-«Ништо» - сказал он - «ништо». Хлопнул по коленкам и промахнулся. С удивлением посмотрел на тощие палки, вырисовывающиеся под обвисшим черным тряпьем, признавая в них родные конечности.- «Ништо». Встал, хрустя надломленной вафлей. Огляделся. Пошел к стрельчатому окну. Кряхтеть перестал на полпути, одумашись. Отсутствие комильфы - пронеслось в затхлом чуланчике, в который постепенно превращался его мозг.
Большую часть окна забирало себе небо, оставляя небольшой уголок петляющей дорожке, жухлой траве и кроткому отрезку горизонта. -«Ништо». Первые минут пятнадцать стоял бездумно, водя руками по пыльному подоконнику, размывая синеву за проемом бледностью подернутых белесой пленкой голубых глаз на белой коже. Дубленной. Выделка высшей пробы без капли соли, ибо глазницы никогда не знали слез.

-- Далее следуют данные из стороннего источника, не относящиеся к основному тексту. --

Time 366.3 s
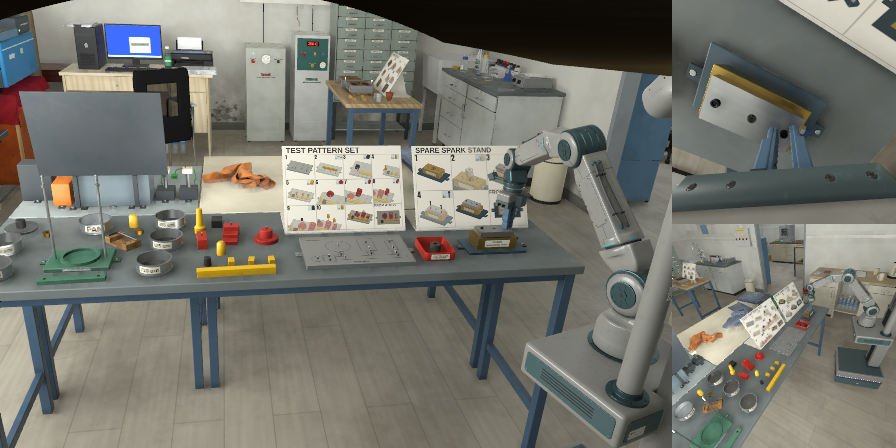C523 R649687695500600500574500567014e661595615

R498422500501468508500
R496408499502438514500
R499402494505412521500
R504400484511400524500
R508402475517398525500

-«Ништо, скоро появится, давно уж не приходил никто». Так размышлял старик, сминая в уме (или что там осталось, одно название, может) видимую часть тропки в скрученный язычок, чей скат вел к двери в замок, недоступной для обозрения. -«Оне всегда приходят, дурачки-то». Успокоившись, оглянулся, нашел кресло и вялой поступью преодолел несколько саженей. Заглянул под подол свисавший. Все на месте. Быстренько и скоропостижно почах над золотишком для приличия и уже хотел, как бы невзначай, почесать яйцо. Но утку пожалел. Щуку. И другую живность. Новых-то наловить сил уже нет совсем…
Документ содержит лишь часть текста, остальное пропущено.